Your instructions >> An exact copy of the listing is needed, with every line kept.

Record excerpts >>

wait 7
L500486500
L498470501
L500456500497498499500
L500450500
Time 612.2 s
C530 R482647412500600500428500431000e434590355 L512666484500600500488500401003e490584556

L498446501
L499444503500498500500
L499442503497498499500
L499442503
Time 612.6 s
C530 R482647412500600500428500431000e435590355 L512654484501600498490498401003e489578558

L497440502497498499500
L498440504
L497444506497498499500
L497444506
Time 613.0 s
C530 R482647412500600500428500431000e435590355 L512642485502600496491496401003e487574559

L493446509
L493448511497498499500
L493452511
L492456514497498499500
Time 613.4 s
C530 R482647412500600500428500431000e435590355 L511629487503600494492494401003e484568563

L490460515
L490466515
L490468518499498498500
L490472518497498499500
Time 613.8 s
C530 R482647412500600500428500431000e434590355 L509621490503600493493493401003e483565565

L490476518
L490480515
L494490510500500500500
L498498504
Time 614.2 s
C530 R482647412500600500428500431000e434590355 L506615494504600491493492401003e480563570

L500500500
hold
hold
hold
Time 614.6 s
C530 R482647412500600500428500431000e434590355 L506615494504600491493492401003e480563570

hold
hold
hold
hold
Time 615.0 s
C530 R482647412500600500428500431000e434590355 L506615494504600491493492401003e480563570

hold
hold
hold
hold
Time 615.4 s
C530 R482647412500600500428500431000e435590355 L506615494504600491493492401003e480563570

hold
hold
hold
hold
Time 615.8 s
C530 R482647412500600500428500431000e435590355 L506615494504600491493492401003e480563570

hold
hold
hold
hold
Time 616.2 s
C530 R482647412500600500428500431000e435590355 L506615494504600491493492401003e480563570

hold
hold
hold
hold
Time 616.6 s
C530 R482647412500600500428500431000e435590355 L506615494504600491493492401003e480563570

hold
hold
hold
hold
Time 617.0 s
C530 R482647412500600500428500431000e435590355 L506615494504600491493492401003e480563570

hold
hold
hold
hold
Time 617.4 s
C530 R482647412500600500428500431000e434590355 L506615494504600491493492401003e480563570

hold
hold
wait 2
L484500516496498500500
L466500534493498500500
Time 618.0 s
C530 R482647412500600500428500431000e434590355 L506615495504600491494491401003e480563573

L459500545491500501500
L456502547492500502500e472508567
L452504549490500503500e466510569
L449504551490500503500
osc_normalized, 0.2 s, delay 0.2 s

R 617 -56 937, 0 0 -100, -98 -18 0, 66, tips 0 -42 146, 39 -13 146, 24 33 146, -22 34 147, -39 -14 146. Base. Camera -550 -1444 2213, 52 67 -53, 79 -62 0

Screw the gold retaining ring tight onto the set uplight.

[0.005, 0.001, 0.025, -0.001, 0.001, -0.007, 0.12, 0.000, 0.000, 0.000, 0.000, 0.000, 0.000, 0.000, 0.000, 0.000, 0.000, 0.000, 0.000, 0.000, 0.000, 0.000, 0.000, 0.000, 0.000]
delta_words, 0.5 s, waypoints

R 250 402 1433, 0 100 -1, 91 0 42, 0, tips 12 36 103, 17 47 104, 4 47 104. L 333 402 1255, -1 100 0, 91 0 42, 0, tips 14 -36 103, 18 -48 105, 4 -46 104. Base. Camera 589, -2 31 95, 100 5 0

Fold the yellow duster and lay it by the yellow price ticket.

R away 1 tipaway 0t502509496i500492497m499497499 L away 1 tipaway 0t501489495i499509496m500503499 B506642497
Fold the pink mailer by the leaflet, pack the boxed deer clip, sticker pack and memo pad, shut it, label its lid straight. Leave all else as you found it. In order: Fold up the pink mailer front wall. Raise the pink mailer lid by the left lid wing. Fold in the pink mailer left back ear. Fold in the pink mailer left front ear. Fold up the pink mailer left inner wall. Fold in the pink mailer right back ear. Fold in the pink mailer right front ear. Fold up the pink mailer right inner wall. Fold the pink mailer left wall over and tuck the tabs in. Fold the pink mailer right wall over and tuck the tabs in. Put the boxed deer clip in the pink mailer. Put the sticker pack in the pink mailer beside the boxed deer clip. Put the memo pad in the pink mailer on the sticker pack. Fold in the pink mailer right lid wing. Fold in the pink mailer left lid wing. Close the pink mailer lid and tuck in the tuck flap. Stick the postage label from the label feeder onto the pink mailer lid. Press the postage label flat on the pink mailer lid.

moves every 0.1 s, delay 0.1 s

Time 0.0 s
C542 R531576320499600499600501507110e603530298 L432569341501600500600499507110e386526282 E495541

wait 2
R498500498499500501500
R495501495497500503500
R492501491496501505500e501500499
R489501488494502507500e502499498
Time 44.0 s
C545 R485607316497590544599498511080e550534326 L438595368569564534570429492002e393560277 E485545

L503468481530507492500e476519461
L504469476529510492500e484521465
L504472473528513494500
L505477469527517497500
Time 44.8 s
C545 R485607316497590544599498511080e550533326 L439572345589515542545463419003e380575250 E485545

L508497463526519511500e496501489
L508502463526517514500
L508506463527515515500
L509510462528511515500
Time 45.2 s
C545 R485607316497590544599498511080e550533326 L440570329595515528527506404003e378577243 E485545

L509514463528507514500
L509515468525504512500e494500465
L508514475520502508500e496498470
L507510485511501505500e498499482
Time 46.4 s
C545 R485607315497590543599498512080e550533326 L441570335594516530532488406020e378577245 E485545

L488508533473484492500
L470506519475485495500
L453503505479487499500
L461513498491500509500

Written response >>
wait 7
L500486500
L498470501
L500456500497498499500
L500450500
Time 612.2 s
C530 R482647412500600500428500431000e434590355 L512666484500600500488500401003e490584556

L498446501
L499444503500498500500
L499442503497498499500
L499442503
Time 612.6 s
C530 R482647412500600500428500431000e435590355 L512654484501600498490498401003e489578558

L497440502497498499500
L498440504
L497444506497498499500
L497444506
Time 613.0 s
C530 R482647412500600500428500431000e435590355 L512642485502600496491496401003e487574559

L493446509
L493448511497498499500
L493452511
L492456514497498499500
Time 613.4 s
C530 R482647412500600500428500431000e435590355 L511629487503600494492494401003e484568563

L490460515
L490466515
L490468518499498498500
L490472518497498499500
Time 613.8 s
C530 R482647412500600500428500431000e434590355 L509621490503600493493493401003e483565565

L490476518
L490480515
L494490510500500500500
L498498504
Time 614.2 s
C530 R482647412500600500428500431000e434590355 L506615494504600491493492401003e480563570

L500500500
hold
hold
hold
Time 614.6 s
C530 R482647412500600500428500431000e434590355 L506615494504600491493492401003e480563570

hold
hold
hold
hold
Time 615.0 s
C530 R482647412500600500428500431000e434590355 L506615494504600491493492401003e480563570

hold
hold
hold
hold
Time 615.4 s
C530 R482647412500600500428500431000e435590355 L506615494504600491493492401003e480563570

hold
hold
hold
hold
Time 615.8 s
C530 R482647412500600500428500431000e435590355 L506615494504600491493492401003e480563570

hold
hold
hold
hold
Time 616.2 s
C530 R482647412500600500428500431000e435590355 L506615494504600491493492401003e480563570

hold
hold
hold
hold
Time 616.6 s
C530 R482647412500600500428500431000e435590355 L506615494504600491493492401003e480563570

hold
hold
hold
hold
Time 617.0 s
C530 R482647412500600500428500431000e435590355 L506615494504600491493492401003e480563570

hold
hold
hold
hold
Time 617.4 s
C530 R482647412500600500428500431000e434590355 L506615494504600491493492401003e480563570

hold
hold
wait 2
L484500516496498500500
L466500534493498500500
Time 618.0 s
C530 R482647412500600500428500431000e434590355 L506615495504600491494491401003e480563573

L459500545491500501500
L456502547492500502500e472508567
L452504549490500503500e466510569
L449504551490500503500
osc_normalized, 0.2 s, delay 0.2 s

R 617 -56 937, 0 0 -100, -98 -18 0, 66, tips 0 -42 146, 39 -13 146, 24 33 146, -22 34 147, -39 -14 146. Base. Camera -550 -1444 2213, 52 67 -53, 79 -62 0

Screw the gold retaining ring tight onto the set uplight.

[0.005, 0.001, 0.025, -0.001, 0.001, -0.007, 0.12, 0.000, 0.000, 0.000, 0.000, 0.000, 0.000, 0.000, 0.000, 0.000, 0.000, 0.000, 0.000, 0.000, 0.000, 0.000, 0.000, 0.000, 0.000]
delta_words, 0.5 s, waypoints

R 250 402 1433, 0 100 -1, 91 0 42, 0, tips 12 36 103, 17 47 104, 4 47 104. L 333 402 1255, -1 100 0, 91 0 42, 0, tips 14 -36 103, 18 -48 105, 4 -46 104. Base. Camera 589, -2 31 95, 100 5 0

Fold the yellow duster and lay it by the yellow price ticket.

R away 1 tipaway 0t502509496i500492497m499497499 L away 1 tipaway 0t501489495i499509496m500503499 B506642497
Fold the pink mailer by the leaflet, pack the boxed deer clip, sticker pack and memo pad, shut it, label its lid straight. Leave all else as you found it. In order: Fold up the pink mailer front wall. Raise the pink mailer lid by the left lid wing. Fold in the pink mailer left back ear. Fold in the pink mailer left front ear. Fold up the pink mailer left inner wall. Fold in the pink mailer right back ear. Fold in the pink mailer right front ear. Fold up the pink mailer right inner wall. Fold the pink mailer left wall over and tuck the tabs in. Fold the pink mailer right wall over and tuck the tabs in. Put the boxed deer clip in the pink mailer. Put the sticker pack in the pink mailer beside the boxed deer clip. Put the memo pad in the pink mailer on the sticker pack. Fold in the pink mailer right lid wing. Fold in the pink mailer left lid wing. Close the pink mailer lid and tuck in the tuck flap. Stick the postage label from the label feeder onto the pink mailer lid. Press the postage label flat on the pink mailer lid.

moves every 0.1 s, delay 0.1 s

Time 0.0 s
C542 R531576320499600499600501507110e603530298 L432569341501600500600499507110e386526282 E495541

wait 2
R498500498499500501500
R495501495497500503500
R492501491496501505500e501500499
R489501488494502507500e502499498
Time 44.0 s
C545 R485607316497590544599498511080e550534326 L438595368569564534570429492002e393560277 E485545

L503468481530507492500e476519461
L504469476529510492500e484521465
L504472473528513494500
L505477469527517497500
Time 44.8 s
C545 R485607316497590544599498511080e550533326 L439572345589515542545463419003e380575250 E485545

L508497463526519511500e496501489
L508502463526517514500
L508506463527515515500
L509510462528511515500
Time 45.2 s
C545 R485607316497590544599498511080e550533326 L440570329595515528527506404003e378577243 E485545

L509514463528507514500
L509515468525504512500e494500465
L508514475520502508500e496498470
L507510485511501505500e498499482
Time 46.4 s
C545 R485607315497590543599498512080e550533326 L441570335594516530532488406020e378577245 E485545

L488508533473484492500
L470506519475485495500
L453503505479487499500
L461513498491500509500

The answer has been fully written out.